A vice-prefeita de Rio Branco, Socorro Nery, na segunda-feira, após o impacto do furacão “BURACOS”, comandou o ato de solidariedade ao prefeito Marcus Alexandre. Em sua fala, ela mostrou sua forma de enfrentar uma crise: foi firme e coerente, contrariando as aves de mau agouro, que diziam que, caso Marcus Alexandre saísse um dia da prefeitura, socorro pularia no braço da oposição. Queimaram a língua.
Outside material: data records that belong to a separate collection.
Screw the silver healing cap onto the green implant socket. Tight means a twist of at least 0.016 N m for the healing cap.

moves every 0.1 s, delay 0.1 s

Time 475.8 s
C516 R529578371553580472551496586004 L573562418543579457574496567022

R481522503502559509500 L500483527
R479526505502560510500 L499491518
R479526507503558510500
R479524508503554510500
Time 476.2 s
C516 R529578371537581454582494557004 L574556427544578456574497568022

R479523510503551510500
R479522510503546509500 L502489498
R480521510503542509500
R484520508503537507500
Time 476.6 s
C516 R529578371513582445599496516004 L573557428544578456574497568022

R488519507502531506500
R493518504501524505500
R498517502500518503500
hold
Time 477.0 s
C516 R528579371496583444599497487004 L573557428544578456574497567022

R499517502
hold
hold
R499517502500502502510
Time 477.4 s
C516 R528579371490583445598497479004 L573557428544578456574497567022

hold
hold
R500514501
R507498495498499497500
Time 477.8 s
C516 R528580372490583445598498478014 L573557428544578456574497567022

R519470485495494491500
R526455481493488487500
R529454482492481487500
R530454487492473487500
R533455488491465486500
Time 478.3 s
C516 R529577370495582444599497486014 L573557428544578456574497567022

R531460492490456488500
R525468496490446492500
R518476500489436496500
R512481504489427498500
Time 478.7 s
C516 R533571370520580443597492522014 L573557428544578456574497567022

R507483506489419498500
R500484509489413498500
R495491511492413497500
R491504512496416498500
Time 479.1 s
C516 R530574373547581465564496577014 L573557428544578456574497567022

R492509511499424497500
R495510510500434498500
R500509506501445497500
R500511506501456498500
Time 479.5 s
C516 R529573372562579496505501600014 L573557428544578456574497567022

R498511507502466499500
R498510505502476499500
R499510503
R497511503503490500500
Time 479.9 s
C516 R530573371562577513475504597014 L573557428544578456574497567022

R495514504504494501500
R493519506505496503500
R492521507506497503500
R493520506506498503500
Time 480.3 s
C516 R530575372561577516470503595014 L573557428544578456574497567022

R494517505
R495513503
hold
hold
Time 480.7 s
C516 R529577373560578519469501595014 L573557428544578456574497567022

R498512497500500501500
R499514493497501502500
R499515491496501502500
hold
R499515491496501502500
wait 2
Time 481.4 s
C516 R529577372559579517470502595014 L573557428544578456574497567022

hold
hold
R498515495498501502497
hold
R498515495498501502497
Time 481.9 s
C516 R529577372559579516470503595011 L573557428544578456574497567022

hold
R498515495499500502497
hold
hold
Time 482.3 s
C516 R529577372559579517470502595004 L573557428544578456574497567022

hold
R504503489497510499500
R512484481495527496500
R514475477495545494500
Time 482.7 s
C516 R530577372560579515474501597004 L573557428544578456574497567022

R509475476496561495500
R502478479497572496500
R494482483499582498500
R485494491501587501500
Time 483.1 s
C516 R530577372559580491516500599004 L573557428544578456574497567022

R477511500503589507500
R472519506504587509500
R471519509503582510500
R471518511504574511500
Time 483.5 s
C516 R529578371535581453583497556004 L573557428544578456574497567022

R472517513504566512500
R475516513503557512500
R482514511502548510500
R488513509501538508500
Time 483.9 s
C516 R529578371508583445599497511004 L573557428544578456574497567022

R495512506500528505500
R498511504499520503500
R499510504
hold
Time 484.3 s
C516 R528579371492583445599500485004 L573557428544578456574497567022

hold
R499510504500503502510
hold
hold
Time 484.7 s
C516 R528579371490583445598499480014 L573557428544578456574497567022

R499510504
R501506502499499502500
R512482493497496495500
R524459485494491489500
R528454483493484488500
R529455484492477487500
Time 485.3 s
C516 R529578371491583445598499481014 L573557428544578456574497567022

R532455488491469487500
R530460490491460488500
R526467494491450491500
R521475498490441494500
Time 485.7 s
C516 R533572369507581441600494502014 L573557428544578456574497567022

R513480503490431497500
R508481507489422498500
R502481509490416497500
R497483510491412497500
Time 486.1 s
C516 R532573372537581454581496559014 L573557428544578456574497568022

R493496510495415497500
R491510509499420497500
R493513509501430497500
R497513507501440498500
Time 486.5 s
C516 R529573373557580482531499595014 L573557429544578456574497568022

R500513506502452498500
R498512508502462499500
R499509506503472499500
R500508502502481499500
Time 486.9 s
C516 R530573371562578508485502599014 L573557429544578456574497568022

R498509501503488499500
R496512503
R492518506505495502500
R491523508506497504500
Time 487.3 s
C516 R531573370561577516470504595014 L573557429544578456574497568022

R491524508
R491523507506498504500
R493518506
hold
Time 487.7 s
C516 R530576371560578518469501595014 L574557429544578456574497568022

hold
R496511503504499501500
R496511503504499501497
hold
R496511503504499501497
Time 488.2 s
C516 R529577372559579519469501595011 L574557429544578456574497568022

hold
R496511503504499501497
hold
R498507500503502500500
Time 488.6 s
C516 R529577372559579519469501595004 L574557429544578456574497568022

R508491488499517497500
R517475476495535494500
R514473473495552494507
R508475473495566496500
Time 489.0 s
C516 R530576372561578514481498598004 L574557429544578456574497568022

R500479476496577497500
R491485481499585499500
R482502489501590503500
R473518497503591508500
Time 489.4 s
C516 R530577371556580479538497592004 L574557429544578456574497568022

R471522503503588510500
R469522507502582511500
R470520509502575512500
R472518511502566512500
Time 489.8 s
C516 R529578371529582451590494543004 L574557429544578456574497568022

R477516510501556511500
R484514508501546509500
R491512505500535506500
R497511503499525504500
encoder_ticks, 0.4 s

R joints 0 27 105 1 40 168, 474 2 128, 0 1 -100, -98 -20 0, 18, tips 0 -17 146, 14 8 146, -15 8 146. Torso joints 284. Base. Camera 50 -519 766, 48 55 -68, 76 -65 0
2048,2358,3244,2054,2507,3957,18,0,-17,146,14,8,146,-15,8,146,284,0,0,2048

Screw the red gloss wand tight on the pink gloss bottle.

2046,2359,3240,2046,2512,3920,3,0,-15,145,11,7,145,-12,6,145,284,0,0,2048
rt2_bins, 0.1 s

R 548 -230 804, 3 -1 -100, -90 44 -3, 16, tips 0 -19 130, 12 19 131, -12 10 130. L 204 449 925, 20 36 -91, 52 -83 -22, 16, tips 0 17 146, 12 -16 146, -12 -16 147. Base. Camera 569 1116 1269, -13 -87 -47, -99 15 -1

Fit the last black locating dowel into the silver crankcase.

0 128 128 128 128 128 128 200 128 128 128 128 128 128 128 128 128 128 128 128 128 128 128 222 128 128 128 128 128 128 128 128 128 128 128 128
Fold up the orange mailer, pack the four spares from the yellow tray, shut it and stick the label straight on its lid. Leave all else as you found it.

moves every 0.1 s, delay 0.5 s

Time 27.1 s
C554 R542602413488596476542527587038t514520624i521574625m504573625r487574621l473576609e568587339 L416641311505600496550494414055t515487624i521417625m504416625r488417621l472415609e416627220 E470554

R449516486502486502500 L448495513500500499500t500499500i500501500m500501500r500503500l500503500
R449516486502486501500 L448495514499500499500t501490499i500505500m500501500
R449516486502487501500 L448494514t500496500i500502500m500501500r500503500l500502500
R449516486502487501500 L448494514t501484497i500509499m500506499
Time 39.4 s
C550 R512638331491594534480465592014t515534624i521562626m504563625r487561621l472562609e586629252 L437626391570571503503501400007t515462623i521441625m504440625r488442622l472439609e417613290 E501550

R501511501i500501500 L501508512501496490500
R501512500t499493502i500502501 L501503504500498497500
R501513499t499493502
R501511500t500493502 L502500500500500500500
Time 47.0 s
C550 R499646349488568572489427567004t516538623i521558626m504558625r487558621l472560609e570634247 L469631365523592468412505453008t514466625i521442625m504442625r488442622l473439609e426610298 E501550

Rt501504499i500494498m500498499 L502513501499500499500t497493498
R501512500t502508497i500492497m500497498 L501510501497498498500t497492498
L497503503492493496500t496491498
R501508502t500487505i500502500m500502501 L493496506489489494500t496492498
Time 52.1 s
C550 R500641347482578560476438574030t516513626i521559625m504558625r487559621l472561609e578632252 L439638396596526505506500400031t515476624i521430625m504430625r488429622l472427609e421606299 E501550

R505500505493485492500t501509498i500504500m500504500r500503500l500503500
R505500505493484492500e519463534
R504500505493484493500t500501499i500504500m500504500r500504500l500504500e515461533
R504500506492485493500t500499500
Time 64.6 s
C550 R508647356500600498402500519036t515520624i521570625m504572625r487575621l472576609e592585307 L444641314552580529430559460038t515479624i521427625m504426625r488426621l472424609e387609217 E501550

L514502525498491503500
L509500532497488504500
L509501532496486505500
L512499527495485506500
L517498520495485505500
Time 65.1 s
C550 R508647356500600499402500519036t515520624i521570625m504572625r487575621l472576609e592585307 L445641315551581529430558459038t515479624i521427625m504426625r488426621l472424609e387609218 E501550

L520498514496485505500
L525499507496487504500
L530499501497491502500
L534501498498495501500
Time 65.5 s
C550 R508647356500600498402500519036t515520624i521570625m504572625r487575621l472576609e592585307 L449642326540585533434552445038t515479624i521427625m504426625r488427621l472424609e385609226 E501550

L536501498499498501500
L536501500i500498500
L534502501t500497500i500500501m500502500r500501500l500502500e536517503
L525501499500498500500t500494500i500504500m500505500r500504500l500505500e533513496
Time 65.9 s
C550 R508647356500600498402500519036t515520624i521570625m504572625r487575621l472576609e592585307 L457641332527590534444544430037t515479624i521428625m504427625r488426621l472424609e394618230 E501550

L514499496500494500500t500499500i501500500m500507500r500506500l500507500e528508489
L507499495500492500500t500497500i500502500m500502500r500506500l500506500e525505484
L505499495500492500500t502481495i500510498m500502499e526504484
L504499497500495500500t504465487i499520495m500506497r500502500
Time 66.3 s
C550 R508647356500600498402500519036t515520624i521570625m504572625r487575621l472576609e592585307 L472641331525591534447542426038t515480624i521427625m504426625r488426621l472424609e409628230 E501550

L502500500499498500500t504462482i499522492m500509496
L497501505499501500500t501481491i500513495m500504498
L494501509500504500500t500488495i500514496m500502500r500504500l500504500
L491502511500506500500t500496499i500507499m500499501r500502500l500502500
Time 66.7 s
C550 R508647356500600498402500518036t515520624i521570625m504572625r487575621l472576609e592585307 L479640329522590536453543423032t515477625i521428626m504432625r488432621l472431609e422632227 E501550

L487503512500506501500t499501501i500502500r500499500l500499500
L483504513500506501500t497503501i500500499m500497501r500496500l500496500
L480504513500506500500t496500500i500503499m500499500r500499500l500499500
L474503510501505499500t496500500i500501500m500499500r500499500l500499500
Cantando em outra freguesia

Depois de todo o alarde, de crise interna, e embate entre alas do PDT, o ex-prefeito Deda e sua esposa, a deputada Maria Antônia, foram cantar em outra freguesia. Informações dão conta de que a deputada estar em conversas adiantadas com deputado César Messias (PSB).

A Carla dança?

A se confirmar a ida de Maria Antônia, o PSB, que é uma legenda fortíssima, torna-se ainda mais competitivo, colocando a delegada Carla Brito em uma situação delicada, Carla terá que disputar uma vaga na Aleac, partindo de 5 mil votos, e com uma forte concorrente dentro do partido e da região. E agora, Carlinha?

Os três patetas!

Na Câmara Municipal de Rio Branco, tem um grupo de vereadores apelidados de “Os Três Patetas”. Eles não se desgrudam e votam em bloco. Nos bastidores, a especulação é saber até onde vai essa união. “Quero ver durar até a próxima eleição,” disse à coluna uma ilustre figura política da Capital.

O viajante

Até parece que Cruzeiro do Sul não tem problemas. O prefeito Ilderlei Cordeiro vive na estrada e ponte aérea. Durante o feriado de finados, está fazendo atendimento religioso a comunidades indígenas no município de Feijó. Nada contra, mas olhe primeiro para os problemas dos nossos munícipes prefeito. Fica a dica…

O Jonas e o PT

“O Jonas Lima ainda não decidiu se será candidato. Não se sente confortável no PT. Talvez troque de partido”, disse à coluna integrante da FPA, após visitas feitas pelo deputado petista a dirigentes partidos. Percebe-se que Jonas Lima talvez esteja procurando uma válvula de escape.

Menos deputado, menos!

Tem deputado da base, na Aleac, que diz: “Serei o deputados mais votado na história. O Ney será passado, com a minha votação.” Calma, nobre deputado! O senhor ainda não passou nem por uma reeleição.

Mau exemplo!

O vereador Chaguinha Silva (PDT), de Cruzeiro do Sul, teve o seu carro apreendido no último fim de semana. Estava dirigindo sem carteira de habilitação e em um carro sem placa de identificação. Nada de anormal, caso ele não fosse um vereador.

E não foi a primeira vez

E não foi primeiro vez, que o vereador foi pego nessas condições em uma Blitz. Fonte ligada ao trânsito, revelou a coluna que o vereador já teria passado em outras Blitz na mesma situação. Teria sido alertado a botar em dias sua documentação. “Nessa, não teve como aliviar, já estava demais”, disse um membro do Detran.

O passado e o presente

Em se tratando de política, atitudes de grandeza são raras. Prevalecem os instintos mais primitivos e, às vezes, beira-se à insanidade. A história da política acreana é marcada por episódios vergonhosos. Já vimos conchavos, acordos espúrios, assassinatos covardes e vergonhosos. Nome, família, honra e reputações serem jogadas no lixo. Para alguns, vale tudo no jogo do poder. O recente episódio de soltarem fogos em cima da casa do prefeito Marcus Alexandre, releva que alguns ainda não largaram velhos costumes.